Create a custom AI voice from just 120 seconds of audio with 80+ pre-built options.

Deep Dive

xAI has officially added voice cloning capabilities to its API suite with the launch of Custom Voices and Voice Library on April 30, 2026. Developers can create a personalized AI voice by uploading a reference audio clip of at least 120 seconds. The model captures not just timbre but also delivery patterns and inflections, ensuring the cloned voice sounds and speaks like the original. Alternatively, users can select from over 80 pre-built voices spanning 28 languages. Each custom voice is assigned a unique 8-character alphanumeric ID that works seamlessly across both the Text-to-Speech and Voice Agent APIs, enabling consistent voice identity across applications.

Security is a core feature. xAI implements a two-stage verification process that requires the speaker to read a verification phrase in real time. The system then matches speaker embeddings from the verification clip and the full recording, preventing cloning from pre-existing audio or unauthorized replication of another person's voice. Pricing remains unchanged: $4.20 per million characters for Text-to-Speech and $0.05 per minute ($3.00 per hour) for the Voice Agent API. Intended use cases include voice agents, audiobook narration, and video game character voices.

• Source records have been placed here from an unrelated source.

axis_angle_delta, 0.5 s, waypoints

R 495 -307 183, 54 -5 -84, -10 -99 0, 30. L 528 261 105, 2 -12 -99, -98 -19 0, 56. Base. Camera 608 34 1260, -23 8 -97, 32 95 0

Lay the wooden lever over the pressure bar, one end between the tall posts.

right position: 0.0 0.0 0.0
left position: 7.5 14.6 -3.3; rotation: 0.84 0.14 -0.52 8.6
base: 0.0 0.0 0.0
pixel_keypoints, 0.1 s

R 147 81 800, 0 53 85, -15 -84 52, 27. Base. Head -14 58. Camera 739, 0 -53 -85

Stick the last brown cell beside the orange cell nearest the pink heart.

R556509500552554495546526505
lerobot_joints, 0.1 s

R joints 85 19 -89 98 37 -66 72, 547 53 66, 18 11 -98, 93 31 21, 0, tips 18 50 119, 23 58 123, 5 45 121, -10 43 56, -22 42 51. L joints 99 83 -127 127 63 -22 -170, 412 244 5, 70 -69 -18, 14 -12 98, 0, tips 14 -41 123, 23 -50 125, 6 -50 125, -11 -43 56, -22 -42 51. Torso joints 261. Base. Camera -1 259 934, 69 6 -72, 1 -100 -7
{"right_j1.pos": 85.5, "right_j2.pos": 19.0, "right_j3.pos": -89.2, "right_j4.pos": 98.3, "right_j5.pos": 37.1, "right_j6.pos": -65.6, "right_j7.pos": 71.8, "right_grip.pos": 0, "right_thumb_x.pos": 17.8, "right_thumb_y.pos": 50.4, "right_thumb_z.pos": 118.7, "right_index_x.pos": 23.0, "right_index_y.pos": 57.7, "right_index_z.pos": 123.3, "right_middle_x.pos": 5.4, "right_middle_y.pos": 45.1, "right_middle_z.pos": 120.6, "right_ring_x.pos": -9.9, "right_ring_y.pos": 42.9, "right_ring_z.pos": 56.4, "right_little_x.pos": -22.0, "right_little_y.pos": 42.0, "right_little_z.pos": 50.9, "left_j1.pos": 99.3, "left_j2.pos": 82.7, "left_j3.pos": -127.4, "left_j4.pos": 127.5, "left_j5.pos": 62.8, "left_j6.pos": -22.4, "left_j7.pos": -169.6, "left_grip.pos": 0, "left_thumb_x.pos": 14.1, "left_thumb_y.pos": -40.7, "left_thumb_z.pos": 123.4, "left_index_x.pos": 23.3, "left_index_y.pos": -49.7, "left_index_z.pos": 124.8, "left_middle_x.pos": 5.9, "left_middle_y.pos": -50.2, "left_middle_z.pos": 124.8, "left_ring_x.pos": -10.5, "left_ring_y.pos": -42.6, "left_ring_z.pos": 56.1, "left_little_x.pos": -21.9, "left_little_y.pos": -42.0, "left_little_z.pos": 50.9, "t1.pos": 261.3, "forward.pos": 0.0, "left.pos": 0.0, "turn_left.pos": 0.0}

For Tesla owners using Grok, this signals a maturing infrastructure for personalized voice-driven AI interactions inside the vehicle.

Key Points
  • Custom Voices require a 120-second reference clip; xAI's model captures timbre, delivery patterns, and inflections for realistic cloning.
  • Two-stage verification with real-time phrase reading and speaker embedding matching prevents misuse from pre-existing recordings.
  • Pricing stays at standard API rates: $4.20 per million characters for TTS and $0.05 per minute for voice agents, no extra fee for cloning.

Why It Matters

Developers now have a secure, cost-effective way to build personalized voice agents, potentially transforming customer support and in-car AI like Grok.